Die Zukunft Afrikas ist auch die Zukunft Europas

Für europäischen Marshallplan, um Afrikas eigenständige Entwicklung zu fördern.

Meine Gratulation zum Gastkommentar „Europa braucht einen Plan für die unruhige Nachbarschaft“ von Karl Aiginger, dem früheren Leiter des Instituts für Wirtschaftsforschung, den „Die Presse“ am 6. Juni abdruckte. Jedes Wort in dem Text ist zu unterstreichen. Der historische Marshallplan der Amerikaner für Europa in den Jahren 1947 bis 1952 war eine der intelligentesten und wirkungsvollsten Friedensinitiativen der jüngeren Geschichte. Nun ist Europa herausgefordert, eine ähnliche Initiative der Hilfe zur Selbsthilfe für Afrika zu starten.

Schock vom September 2008

Mit dem Schicksal Afrikas entscheidet sich auch das Schicksal Europas in diesem Jahrhundert. Entweder ergreifen wir die Riesenchance und es gelingt gemeinsam, die enormen Potenziale dieses Kontinents für wirtschaftliche Prosperität, soziale Aufstiegschancen und dauerhaften Frieden zu nützen. Oder wir schlittern geradewegs in die Katastrophe, wenn Hunderte Millionen Afrikaner ihrem Elend durch Flucht nach Europa zu entkommen versuchen.

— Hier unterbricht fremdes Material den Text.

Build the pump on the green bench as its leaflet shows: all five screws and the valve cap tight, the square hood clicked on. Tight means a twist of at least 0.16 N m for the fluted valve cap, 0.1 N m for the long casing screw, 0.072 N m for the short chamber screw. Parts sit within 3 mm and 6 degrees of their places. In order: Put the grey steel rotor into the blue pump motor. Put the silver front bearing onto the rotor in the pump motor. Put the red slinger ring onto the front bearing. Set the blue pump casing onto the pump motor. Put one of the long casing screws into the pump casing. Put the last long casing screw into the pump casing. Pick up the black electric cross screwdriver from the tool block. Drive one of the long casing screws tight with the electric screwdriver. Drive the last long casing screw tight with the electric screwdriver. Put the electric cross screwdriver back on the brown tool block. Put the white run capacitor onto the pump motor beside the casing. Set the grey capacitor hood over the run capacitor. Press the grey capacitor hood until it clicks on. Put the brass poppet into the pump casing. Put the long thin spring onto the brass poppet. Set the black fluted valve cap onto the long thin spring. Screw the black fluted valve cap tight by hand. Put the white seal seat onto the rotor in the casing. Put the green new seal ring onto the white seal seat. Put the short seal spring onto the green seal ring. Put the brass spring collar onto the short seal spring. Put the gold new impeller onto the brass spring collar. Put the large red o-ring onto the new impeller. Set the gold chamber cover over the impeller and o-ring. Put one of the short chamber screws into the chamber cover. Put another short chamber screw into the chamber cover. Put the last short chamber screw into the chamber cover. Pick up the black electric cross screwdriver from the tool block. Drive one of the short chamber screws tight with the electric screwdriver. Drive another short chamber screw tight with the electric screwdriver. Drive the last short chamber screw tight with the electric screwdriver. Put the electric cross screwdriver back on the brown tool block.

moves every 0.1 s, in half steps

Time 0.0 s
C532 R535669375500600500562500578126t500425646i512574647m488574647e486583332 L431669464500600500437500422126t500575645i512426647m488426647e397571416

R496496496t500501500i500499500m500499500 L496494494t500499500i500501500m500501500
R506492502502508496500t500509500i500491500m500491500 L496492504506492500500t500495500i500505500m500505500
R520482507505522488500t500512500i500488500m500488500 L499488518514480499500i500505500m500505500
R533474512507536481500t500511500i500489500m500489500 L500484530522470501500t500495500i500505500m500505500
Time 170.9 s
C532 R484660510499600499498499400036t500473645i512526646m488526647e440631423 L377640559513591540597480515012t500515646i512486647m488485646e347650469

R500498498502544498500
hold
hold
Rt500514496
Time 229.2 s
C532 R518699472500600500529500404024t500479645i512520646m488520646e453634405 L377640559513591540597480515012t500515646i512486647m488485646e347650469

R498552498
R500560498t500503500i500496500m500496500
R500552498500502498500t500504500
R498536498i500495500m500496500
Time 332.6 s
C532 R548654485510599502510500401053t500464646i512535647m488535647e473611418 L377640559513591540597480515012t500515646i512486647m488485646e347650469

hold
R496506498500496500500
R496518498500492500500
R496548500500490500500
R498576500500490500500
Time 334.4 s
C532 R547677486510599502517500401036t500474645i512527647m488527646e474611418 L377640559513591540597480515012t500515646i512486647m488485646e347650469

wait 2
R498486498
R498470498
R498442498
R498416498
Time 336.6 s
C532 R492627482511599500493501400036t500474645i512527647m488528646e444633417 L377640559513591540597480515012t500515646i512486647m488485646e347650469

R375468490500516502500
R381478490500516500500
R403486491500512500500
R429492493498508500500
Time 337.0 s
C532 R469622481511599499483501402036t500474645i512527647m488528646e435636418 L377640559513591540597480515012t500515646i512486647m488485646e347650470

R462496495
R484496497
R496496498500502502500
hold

Bereits 2003 haben wir gemeinsam mit dem Ulmer Informatikprofessor Franz Josef Radermacher und Freunden aus der Zivilgesellschaft in Deutschland und Österreich die Global Marshall Plan Initiative gestartet. Durch einen globalen Marshallplan für eine weltweite Ökosoziale Marktwirtschaft soll eine effektive Entwicklungszusammenarbeit mit fairen, sozialen und ökologischen Spielregeln für die globalisierte Ökonomie verknüpft werden.

Jahrelang waren unsere Bemühungen wie ein Kampf gegen Windmühlen. Erst der Schock vom September 2008, als ein aus den Fugen geratener Spekulationskapitalismus die gesamte Weltwirtschaft in den Ruin gerissen hätte, wenn nicht die Regierungen mit Tausenden Milliarden von Dollar, Euro etc. Bankenrettungsprogramme gestartet hätten, wirkte wie eine Alarmsirene. Seither arbeiten alle wichtigen globalen Wirtschaftsinstitutionen wie Internationaler Währungsfonds, Weltbank, OECD, G20 etc. an einem neuen Paradigma für die globale Entwicklung von Wirtschaft und Gesellschaft.

Hoffnungsvolle Initiative

Sie sprechen dabei von „Green and Inclusive Economy“. Dieses Konzept entspricht 1:1 dem Modell der Ökosozialen Marktwirtschaft: Leistungsorientierte Marktwirtschaft, soziale Solidarität, ökologische Nachhaltigkeit. Die im September 2015 von der UNO beschlossenen „Nachhaltigen Entwicklungsziele 2015 bis 2030“ sowie der Klimavertrag von Paris sind wichtige Umsetzungsschritte.

Zu Beginn dieses Jahres hat die Bundesrepublik Deutschland eine verheißungsvolle Initiative gestartet. Bei einer eindrucksvollen Konferenz mit vielen Repräsentanten afrikanischer Staaten hat der für wirtschaftliche Zusammenarbeit und Entwicklung zuständige Bundesminister Gerd Müller den „Marshallplan mit Afrika“ vorgestellt. Das Motto: „Afrika und Europa – eine neue Partnerschaft für Entwicklung und Frieden“.

Mobilisierung der EU

Vorrangig geht es um Unterstützungsmaßnahmen für die eigenständige wirtschaftliche Entwicklung in Afrika und damit um Jobs und Aufstiegschancen vor allem für die jungen Menschen in Afrika. Mit dem politischen Gewicht Deutschlands sollte es dabei gelingen, die gesamte EU für ein arbeitsteiliges Partnerschaftsprojekt mit Afrika, wie auch Professor Aiginger es vorschlägt, zu mobilisieren. Denn: Die Zukunft Afrikas ist auch unsere Zukunft!

Josef Riegler (* 1938 in Judenburg) war von 1987 bis 1991 Minister in zwei Bundesreigerungen und von 1989 bis 1991 Bundesparteiobmann der ÖVP. Er formulierte das Konzept der Ökosozialen Marktwirtschaft.